Do Vision-Language Models Truly Perform Vision Reasoning? A Rigorous Study of the Modality Gap

Abstract: Reasoning in vision-LLMs (VLMs) has recently attracted significant attention due to its broad applicability across diverse downstream tasks. However, it remains unclear whether the superior performance of VLMs stems from genuine vision-grounded reasoning or relies predominantly on the reasoning capabilities of their textual backbones. To systematically measure this, we introduce CrossMath, a novel multimodal reasoning benchmark designed for controlled cross-modal comparisons. Specifically, we construct each problem in text-only, image-only, and image+text formats guaranteeing identical task-relevant information, verified by human annotators. This rigorous alignment effectively isolates modality-specific reasoning differences while eliminating confounding factors such as information mismatch. Extensive evaluation of state-of-the-art VLMs reveals a consistent phenomenon: a substantial performance gap between textual and visual reasoning. Notably, VLMs excel with text-only inputs, whereas incorporating visual data (image+text) frequently degrades performance compared to the text-only baseline. These findings indicate that current VLMs conduct reasoning primarily in the textual space, with limited genuine reliance on visual evidence. To mitigate this limitation, we curate a CrossMath training set for VLM fine-tuning. Empirical evaluations demonstrate that fine-tuning on this training set significantly boosts reasoning performance across all individual and joint modalities, while yielding robust gains on two general visual reasoning tasks. Source code is available at https://github.com/xuyige/CrossMath.

• The paper reveals a substantial modality gap, with text-only accuracy at 92.8% dropping to 12.4% for image-only inputs.
• It introduces the CrossMath benchmark, ensuring strict information symmetry across text, image, and multimodal conditions for rigorous assessment.
• Post-training with SFT and GRPO boosts visual reasoning from 3.20% to 50.40%, though a significant gap between modalities remains.

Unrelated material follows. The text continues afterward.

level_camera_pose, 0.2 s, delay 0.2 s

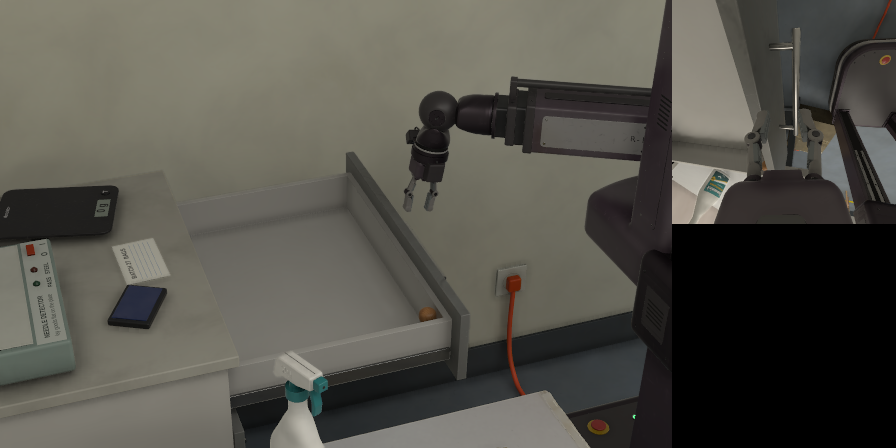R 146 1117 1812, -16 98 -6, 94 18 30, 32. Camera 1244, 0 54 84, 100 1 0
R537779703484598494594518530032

Evaluating Vision Reasoning in Vision-LLMs: A Rigorous Analysis of Modality Gaps

Introduction

This paper addresses the critical question of whether state-of-the-art Vision-LLMs (VLMs) truly perform vision-grounded reasoning or if their apparent success is largely reliant on the reasoning capabilities encoded in their language backbones. The authors introduce a meticulously controlled multimodal benchmark to examine modality-specific reasoning in a systematized manner. The investigation is set against a background where prior benchmarks inadequately disentangle vision and language contributions or fail to ensure information symmetry across modalities, thereby confounding conclusions about genuine visual reasoning in contemporary VLMs.

Benchmark Design and Experimental Setup

The cornerstone of the methodology is the construction of a benchmark task—here denoted as CrossMath—that enforces strict information alignment across three modalities: text-only, image-only, and image+text. Each instance in the benchmark encapsulates task-relevant information with semantic equivalence verified by human annotation, eliminating confounding factors such as incomplete or asymmetric modality representation.

The task involves solving 2D grid-based mathematical puzzles requiring multi-step spatial, geometric, and symbolic reasoning. The benchmark is procedurally generated, allowing for precise, stratified control over difficulty (by varying grid size, number of missing values, and operator complexity) and supporting both micro and macro accuracy as well as hop-based metrics for fine-grained analysis of reasoning depth.

Figure 1: Example images of the CrossMath puzzle, including raw input, solution steps, and complete solutions highlighting targets in red ($\text{Left}\to\text{Right}$).

Figure 2: Example images for different vision formats—original, borderless, background-augmented, and color/font-altered—to evaluate the model’s robustness to visual perturbations.

Dataset construction follows an automated multi-step pipeline: (1) web-scraping and screenshot capture of grid puzzles, (2) conversion from images to structured Markdown via OCR and post-correction for information symmetry, (3) extraction of intermediate reasoning chains using a symbolic solver, and (4) extensive style augmentation to create visual permutations resilient to superficial variations.

Empirical Findings: The Modality Gap

Performance Across Modalities

Comprehensive evaluation on modern VLMs—including both open-source and proprietary Qwen models—reveals a consistent, substantial gap between text-only and image-based reasoning. When exposed to identical task information, VLMs deliver their strongest performance in text-only settings, with a drastic decline in both micro and macro accuracy when visual information is introduced. Notably, multimodal (image+text) inputs often further degrade performance compared to the text-only baseline, even though they provide strictly redundant information.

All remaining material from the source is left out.